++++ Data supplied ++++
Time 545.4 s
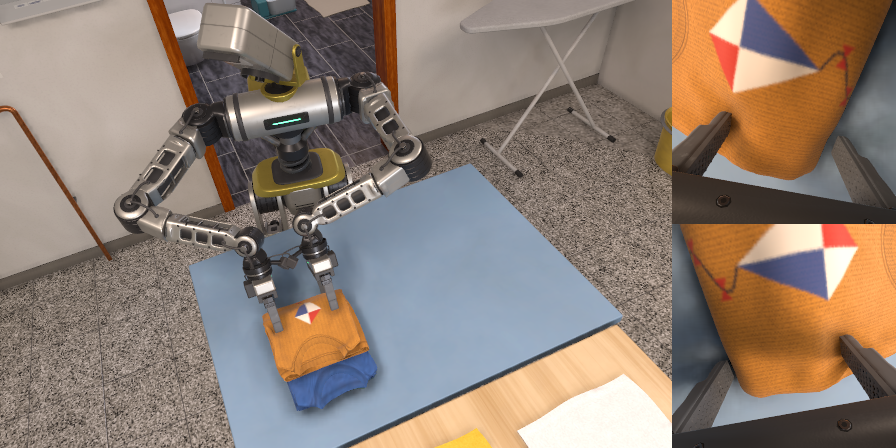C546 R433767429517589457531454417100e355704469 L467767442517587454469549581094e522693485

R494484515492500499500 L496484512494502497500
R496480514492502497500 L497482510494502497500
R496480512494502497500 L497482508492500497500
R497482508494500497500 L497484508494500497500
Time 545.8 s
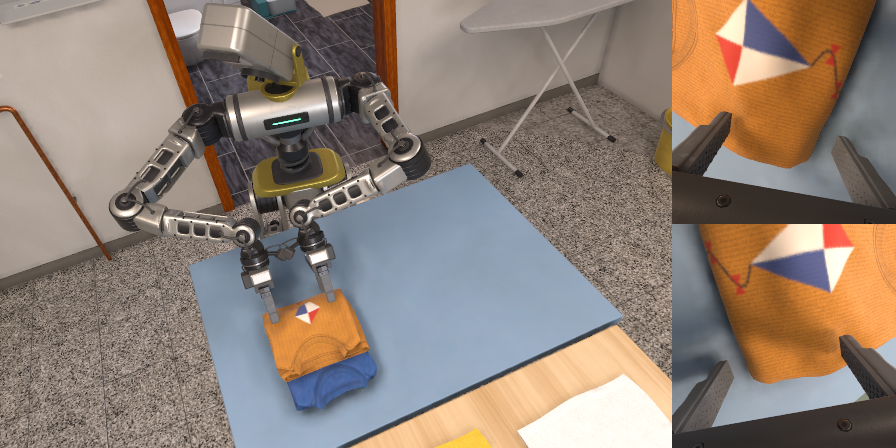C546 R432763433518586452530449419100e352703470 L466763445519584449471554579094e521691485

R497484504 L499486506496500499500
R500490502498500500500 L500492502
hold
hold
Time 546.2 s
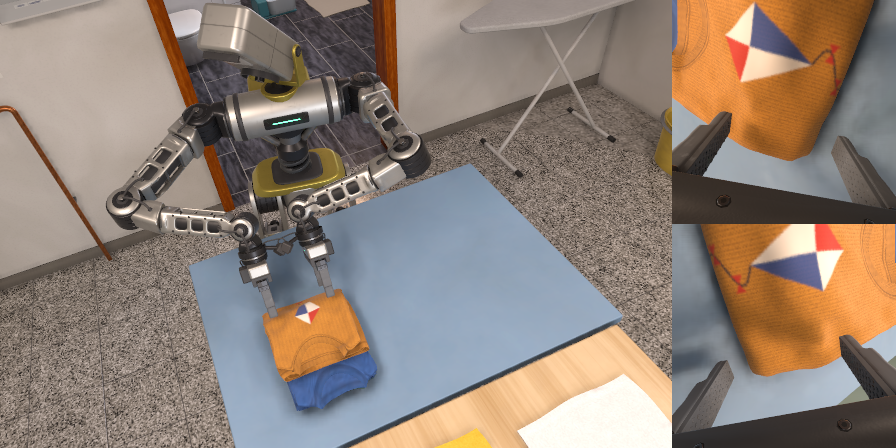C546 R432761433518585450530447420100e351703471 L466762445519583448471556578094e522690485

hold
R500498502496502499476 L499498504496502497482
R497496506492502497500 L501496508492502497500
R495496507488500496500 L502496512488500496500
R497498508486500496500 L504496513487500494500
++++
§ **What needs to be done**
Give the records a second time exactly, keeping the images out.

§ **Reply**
Time 545.4 s
C546 R433767429517589457531454417100e355704469 L467767442517587454469549581094e522693485

R494484515492500499500 L496484512494502497500
R496480514492502497500 L497482510494502497500
R496480512494502497500 L497482508492500497500
R497482508494500497500 L497484508494500497500
Time 545.8 s
C546 R432763433518586452530449419100e352703470 L466763445519584449471554579094e521691485

R497484504 L499486506496500499500
R500490502498500500500 L500492502
hold
hold
Time 546.2 s
C546 R432761433518585450530447420100e351703471 L466762445519583448471556578094e522690485

hold
R500498502496502499476 L499498504496502497482
R497496506492502497500 L501496508492502497500
R495496507488500496500 L502496512488500496500
R497498508486500496500 L504496513487500494500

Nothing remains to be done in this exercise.